When she wasn’t in class, or doing the required amount of socializing, when she wasn’t schlepping for Gary, she sat in front of what amounted to a blank black-and-white TV trying to draw pictures with words. Medium shot. Car chase. Interior fast-food restaurant. Daylight. Phone call. Blackout. Sex scene. It was a comedy. As long as she was entertaining herself, she thought it was good. So far, it was a movie she’d love to see. Jody was having fun; she was doing fine. Once, twice, or three times a day, she reminded herself — told you so.
A guy named Simon, from San Diego, asked Jody out a couple of times. On what Jody thought would be the big night, she hid a condom in her shoe — her skirt didn’t have pockets, and she wasn’t about to carry a purse — and hurried to meet him by the mailboxes in the film department. After a lecture by Mel Brooks, they went to Simon’s apartment. With his roommate, Steve, in the next room, they sat on his futon and watched the video he’d used as his application to film school. It was all zoo footage. “Sweet,” Jody said. “Very sweet.”
“We have to talk,” Simon said breathlessly. “It’s about Steve. He likes me. Last night, we got plastered, had a huge discussion, and … well, I think I like him too. I just don’t know. I hope you’re not pissed.”

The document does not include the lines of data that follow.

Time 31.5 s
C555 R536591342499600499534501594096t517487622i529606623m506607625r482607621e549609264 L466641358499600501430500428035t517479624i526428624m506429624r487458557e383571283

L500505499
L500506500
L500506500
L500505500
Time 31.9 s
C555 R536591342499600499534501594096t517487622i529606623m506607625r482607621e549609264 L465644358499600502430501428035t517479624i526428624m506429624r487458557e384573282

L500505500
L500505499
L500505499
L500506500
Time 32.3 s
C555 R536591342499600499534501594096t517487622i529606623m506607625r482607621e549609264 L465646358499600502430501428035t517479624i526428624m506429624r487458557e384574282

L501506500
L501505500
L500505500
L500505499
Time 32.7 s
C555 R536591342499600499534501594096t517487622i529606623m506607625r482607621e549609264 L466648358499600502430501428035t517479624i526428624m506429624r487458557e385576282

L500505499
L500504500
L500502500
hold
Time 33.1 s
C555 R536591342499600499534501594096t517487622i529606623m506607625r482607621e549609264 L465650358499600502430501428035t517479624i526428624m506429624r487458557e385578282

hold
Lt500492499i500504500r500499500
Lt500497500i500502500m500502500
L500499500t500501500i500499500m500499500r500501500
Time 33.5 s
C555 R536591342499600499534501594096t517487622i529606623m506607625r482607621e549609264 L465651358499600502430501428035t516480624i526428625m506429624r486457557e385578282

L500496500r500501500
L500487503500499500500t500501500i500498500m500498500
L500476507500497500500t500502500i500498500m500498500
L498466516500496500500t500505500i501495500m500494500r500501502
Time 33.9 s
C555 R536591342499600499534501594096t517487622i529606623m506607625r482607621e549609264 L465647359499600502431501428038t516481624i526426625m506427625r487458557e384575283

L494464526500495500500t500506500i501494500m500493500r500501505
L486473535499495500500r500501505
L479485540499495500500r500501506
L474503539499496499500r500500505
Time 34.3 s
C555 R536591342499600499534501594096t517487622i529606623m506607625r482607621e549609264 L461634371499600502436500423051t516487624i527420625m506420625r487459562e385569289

“Nope,” Jody said. “Pissed isn’t the word for it.” And she stood up, pulled herself together, and walked out of the apartment.
“See you tomorrow,” Simon called after her.
It was the beginning of the fall; it was supposed to start getting cold outside, dark earlier, and with any luck eventually it would snow. But not in Los Angeles, not in the land of the great imagination. At best it was chilly and raw, rainy. Jody was tired. She was having a great time, but she was exhausted; the fun was no longer fun. It was too fucking tiring. It made no sense. Jody was happy. She kept checking herself: I’m happy, right?